During this period when fertilizer prices are rising with each passing day, those in the hay business have cause for restless nights. Most hay crops remove large amounts of nutrients from the soil, although the quantity and types of nutrients removed will vary with forage species.

As the cost of fertilizing hayfields becomes more prohibitive, University of Kentucky (UK) soil scientists Ricardo Ribeiro and Edwin Ritchey are receiving more of the following questions:

Can I skip an application?

How much can I reduce rates?

Can manure or other products replace commercial fertilizers?

“These are reasonable concerns, but they reinforce the importance of soil‑test‑based nutrient management that prioritizes the best return on fertilizer investment rather than across‑the‑board cuts,” the soil scientists write in a Kentucky Forage News article.

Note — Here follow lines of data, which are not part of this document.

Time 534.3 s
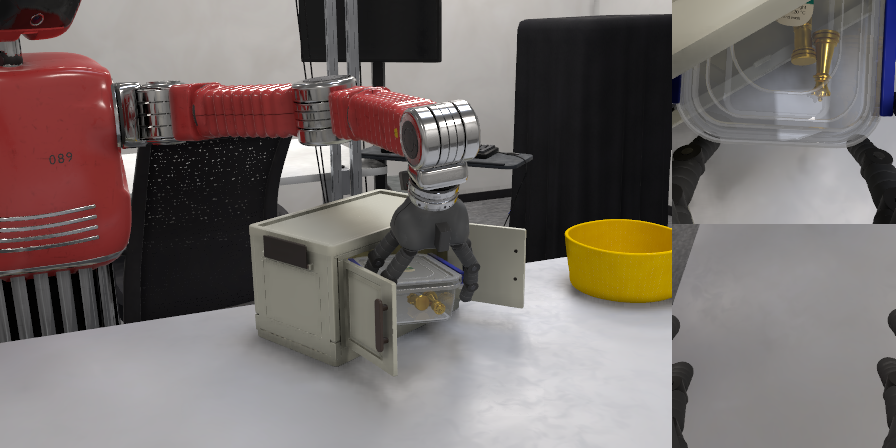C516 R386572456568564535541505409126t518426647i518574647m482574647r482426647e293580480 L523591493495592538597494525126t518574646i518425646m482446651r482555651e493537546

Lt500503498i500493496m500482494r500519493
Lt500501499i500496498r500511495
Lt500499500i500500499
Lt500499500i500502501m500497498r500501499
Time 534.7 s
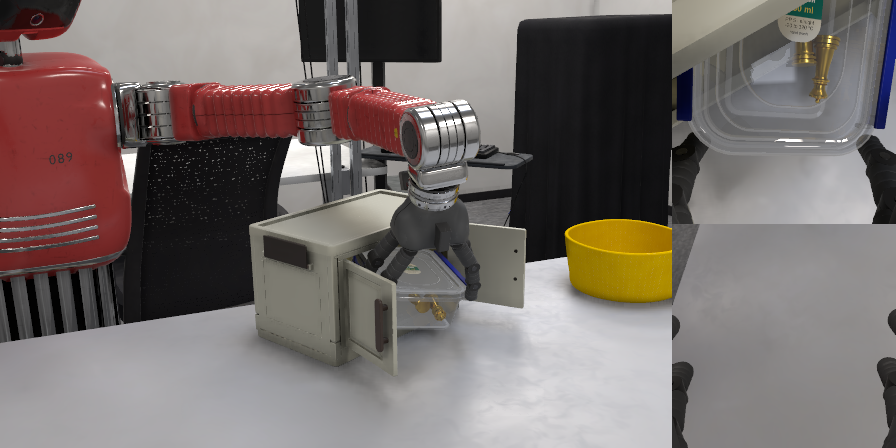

With each ton of hay harvested, nitrogen (N), phosphorus (P), potassium (K), and sulfur (S) are removed from the system, reducing soil fertility and subsequent forage production. “In most hayfields, especially those testing in the low to medium range, nutrients removed at harvest need to be replaced to sustain yield and forage quality,” Ribeiro and Ritchey assert. “Fields testing high or very high may supply adequate nutrients for some time without additional inputs, but these situations are less common and still require monitoring.”

Fertilizer decisions need to be guided by soil testing to determine when and where nutrient application adjustments can be made. A strategic approach must be taken to keep soil fertility from declining to the point where yields, forage quality, and stand persistence are compromised.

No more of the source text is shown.